You also made reference to my personal experience with depression. I was 23 when I was diagnosed with severe clinical depression yet I refused treatment for months because I couldn’t get past the stigma of being labeled mentally ill. At the time I was a hard news reporter for Global Television in Edmonton. It wasn’t until my coworkers found me passed out and frozen to the ground in our parking lot one winter morning that I finally got help. I was deeply ashamed to be fighting an illness in which I had no tangible evidence to show for it. It was literally all in my head and I was so overwhelmed at the idea of getting through another day. I was so tired of fighting what I didn’t understand and couldn’t see. I was extremely fortunate though because a lot of people around me refused to let me give up on myself. You really find out who your friends are when you’re on the verge of losing everything. I eventually wrote about the experience to educate other youth and the piece was picked up by newspapers across Canada which is what resulted in recognition from the Canadian Mental Health Society. As hard as the depression was on me, and those around me, I know the experience is what helped me play Ye Fung in Broken Trail.
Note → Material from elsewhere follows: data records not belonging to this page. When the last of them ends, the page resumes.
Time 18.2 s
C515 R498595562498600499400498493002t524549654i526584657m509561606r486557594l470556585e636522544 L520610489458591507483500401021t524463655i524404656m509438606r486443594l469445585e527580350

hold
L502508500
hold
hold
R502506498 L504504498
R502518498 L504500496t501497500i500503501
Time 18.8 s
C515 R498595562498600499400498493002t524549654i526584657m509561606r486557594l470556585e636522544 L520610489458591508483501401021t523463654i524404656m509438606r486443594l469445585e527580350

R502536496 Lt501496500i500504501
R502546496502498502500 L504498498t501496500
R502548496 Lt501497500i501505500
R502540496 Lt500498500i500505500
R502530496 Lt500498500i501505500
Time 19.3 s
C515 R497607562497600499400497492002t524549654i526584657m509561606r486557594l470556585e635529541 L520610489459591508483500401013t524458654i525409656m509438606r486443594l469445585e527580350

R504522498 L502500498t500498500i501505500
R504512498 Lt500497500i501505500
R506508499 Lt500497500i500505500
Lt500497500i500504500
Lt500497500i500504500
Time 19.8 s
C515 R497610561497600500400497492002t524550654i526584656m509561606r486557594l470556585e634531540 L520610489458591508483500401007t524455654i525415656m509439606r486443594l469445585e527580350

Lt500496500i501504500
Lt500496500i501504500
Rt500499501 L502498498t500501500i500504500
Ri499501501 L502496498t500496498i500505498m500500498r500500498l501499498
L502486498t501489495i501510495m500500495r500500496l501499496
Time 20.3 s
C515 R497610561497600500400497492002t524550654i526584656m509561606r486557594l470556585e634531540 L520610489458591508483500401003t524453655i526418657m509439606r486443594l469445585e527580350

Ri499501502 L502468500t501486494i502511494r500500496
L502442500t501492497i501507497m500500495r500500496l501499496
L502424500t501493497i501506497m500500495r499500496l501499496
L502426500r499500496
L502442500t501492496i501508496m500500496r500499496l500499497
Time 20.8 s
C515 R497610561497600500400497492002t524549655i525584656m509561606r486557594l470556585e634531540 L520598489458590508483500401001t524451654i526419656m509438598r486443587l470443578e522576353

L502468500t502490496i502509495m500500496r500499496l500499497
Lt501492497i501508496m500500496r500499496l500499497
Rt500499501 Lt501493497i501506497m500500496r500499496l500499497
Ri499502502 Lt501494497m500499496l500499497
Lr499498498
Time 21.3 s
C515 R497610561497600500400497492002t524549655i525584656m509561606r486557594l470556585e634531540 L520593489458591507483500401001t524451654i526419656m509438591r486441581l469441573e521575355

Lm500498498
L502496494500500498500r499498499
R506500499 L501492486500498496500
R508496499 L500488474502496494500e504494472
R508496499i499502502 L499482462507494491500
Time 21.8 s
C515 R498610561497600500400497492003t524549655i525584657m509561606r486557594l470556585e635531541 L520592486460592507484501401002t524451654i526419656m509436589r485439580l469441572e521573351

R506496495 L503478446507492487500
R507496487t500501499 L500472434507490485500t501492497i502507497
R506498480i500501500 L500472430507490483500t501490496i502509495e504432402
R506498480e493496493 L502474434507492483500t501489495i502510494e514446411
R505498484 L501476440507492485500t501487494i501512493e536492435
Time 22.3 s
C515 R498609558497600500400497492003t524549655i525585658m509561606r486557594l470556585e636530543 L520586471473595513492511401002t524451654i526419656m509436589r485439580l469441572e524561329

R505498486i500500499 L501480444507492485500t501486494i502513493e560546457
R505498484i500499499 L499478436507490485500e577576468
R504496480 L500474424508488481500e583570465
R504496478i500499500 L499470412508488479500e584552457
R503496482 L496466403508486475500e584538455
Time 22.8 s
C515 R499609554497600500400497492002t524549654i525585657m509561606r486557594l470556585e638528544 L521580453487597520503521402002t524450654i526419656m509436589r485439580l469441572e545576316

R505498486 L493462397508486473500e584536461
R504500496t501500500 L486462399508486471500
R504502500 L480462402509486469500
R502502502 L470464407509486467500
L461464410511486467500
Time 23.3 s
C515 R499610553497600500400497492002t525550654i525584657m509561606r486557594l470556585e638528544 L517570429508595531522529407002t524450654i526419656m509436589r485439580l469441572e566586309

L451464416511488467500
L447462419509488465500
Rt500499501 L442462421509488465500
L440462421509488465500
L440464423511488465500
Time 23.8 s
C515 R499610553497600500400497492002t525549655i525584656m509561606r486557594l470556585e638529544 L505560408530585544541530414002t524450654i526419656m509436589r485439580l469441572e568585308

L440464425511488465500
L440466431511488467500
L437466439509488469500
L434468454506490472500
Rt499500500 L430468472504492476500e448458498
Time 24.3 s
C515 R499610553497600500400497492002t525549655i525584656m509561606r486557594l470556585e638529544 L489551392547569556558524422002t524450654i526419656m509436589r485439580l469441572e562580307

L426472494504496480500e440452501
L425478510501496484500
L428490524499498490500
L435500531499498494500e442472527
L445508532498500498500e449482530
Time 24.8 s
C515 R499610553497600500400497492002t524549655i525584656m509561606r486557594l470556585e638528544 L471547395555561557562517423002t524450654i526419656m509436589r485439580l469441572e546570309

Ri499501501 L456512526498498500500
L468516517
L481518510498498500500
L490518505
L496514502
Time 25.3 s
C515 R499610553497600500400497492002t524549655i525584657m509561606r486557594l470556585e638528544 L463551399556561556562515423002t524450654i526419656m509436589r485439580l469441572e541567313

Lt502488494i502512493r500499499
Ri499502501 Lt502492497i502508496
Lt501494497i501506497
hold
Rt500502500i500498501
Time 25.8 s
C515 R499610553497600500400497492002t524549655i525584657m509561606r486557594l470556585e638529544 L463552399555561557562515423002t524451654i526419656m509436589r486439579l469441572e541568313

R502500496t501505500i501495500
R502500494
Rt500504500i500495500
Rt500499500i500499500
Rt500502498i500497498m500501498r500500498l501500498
In my first meeting with director Walter Hill he told me he could sense a deep sadness and sensitivity in me and asked me where it came from. I had a certain way of moving, and seeing the world when I was depressed. I don’t know how to describe it. Everything was slower and surreal. I always felt 3 steps behind everyone else and had a hard time focusing on anything in front of me. It was easy for me to remember that feeling for Ye Fung. By the time you meet her, she’s so traumatized by what’s happening that she’s always trying to hide. In finding her movements I remembered how I hid behind a dumpster at one point because I couldn’t stop crying and didn’t want anyone to see me. Strong emotions reduce you to a primal state. You don’t forget what it does to you.